Industrialised Humanity

David Zigmond reviews the film I, Daniel Blake and argues that it reveals, not only the cost of austerity, but also the industrialisation and automation of our relationships.

Author: David Zigmond

Industrialised humanity: why and how should we care for one another? Fraternal wisdom from a film maker

How do we best assess the complex needs of others? Are these best served by always increasing systems – now particularly computerisation and proceduralisation – to determine our human contact? A recent film I, Daniel Blake, cautions with courageous wisdom.

A system is nothing more than the subordination of all aspects of the universe to any one such aspect.

Jorge Luis Borges (1962), Labyrinths

[Spoiler Alert: the review of this film discloses much of the plot]

I, Daniel Blake is a consummate masterwork from veteran film director Ken Loach. Fifty years ago he made Cathy Come Home and this later film clearly carries his lifetime’s hallmark of compassionate social realism: subtle observation of society’s disadvantaged and dispossessed, struggling not only to survive but to do so with dignity, meaning and belonging.

Daniel Blake is a widowed, childless carpenter in his fifties recently rendered unemployed by a substantial heart attack. His slow and uncertain recovery renders his incapacity administratively ambiguous and so he becomes caught between two benefits – Employment and Support Allowance (ESA) and Job Seekers’ Allowance (JSA). He is thus in danger of being paid neither, or at all. Blake is a kindly, disciplined, responsible and intelligent man, but has limited education. In particular, he cannot use a computer: this has serious consequences for his fate, as he is told ‘the System is ‘digital by default’ and his truthful but pencilled CV is ‘just not good enough’. He demurs and the system begins first to exclude, then to punish him.

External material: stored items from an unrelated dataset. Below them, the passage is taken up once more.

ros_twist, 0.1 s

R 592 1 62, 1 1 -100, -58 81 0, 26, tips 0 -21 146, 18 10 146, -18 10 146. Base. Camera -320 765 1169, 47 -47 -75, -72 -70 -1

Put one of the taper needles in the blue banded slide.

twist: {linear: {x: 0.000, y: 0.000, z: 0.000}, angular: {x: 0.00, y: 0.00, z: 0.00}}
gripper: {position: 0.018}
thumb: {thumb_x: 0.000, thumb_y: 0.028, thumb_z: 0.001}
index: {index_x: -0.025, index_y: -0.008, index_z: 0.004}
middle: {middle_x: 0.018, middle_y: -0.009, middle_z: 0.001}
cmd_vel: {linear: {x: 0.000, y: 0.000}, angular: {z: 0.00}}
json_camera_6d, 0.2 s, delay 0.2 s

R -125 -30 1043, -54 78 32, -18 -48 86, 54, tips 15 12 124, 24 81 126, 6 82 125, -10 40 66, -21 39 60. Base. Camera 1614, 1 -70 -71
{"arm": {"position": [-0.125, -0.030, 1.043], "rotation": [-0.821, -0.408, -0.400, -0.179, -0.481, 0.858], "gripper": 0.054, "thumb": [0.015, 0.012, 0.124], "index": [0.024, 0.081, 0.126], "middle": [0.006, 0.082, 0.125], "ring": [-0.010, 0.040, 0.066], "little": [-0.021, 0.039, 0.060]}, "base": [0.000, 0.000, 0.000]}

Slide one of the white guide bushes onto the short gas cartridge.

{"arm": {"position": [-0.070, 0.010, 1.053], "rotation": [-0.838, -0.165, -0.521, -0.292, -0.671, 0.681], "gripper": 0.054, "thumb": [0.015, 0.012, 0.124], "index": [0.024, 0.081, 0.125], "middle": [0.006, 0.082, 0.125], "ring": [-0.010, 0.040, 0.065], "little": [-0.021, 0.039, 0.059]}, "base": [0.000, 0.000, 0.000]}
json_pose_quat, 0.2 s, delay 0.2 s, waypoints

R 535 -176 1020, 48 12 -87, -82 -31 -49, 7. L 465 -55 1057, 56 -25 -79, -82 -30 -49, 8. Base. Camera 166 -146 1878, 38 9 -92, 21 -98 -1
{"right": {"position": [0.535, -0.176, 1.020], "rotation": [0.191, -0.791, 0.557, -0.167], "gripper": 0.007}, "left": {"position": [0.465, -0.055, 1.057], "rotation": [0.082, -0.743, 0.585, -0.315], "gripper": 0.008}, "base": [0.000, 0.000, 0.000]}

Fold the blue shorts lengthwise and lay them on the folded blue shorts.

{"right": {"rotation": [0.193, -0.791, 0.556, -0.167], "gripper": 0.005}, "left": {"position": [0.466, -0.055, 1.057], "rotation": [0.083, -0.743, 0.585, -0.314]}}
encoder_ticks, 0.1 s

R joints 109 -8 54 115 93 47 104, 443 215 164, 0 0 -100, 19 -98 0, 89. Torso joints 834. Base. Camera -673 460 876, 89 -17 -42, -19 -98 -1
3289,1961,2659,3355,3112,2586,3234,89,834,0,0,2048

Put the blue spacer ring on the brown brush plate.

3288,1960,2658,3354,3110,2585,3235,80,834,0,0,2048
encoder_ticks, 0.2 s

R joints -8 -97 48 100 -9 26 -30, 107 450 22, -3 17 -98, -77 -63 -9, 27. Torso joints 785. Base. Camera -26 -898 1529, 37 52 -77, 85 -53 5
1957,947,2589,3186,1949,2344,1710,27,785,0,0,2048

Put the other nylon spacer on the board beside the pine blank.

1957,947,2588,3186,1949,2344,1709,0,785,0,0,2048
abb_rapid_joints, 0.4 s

He forms a platonic, quasi-paternal, friendship with a much younger, struggling, single mother of two, Katie. This adds tenderness and depth to Loach’s portrait of our corporatized and capitalised Society’s casualties. The loving caretaking that mutually evolves between Daniel and Katie contrasts starkly with the rigid and depersonalised proceduralism they experience when attending their local office of the Department of Work and Pensions.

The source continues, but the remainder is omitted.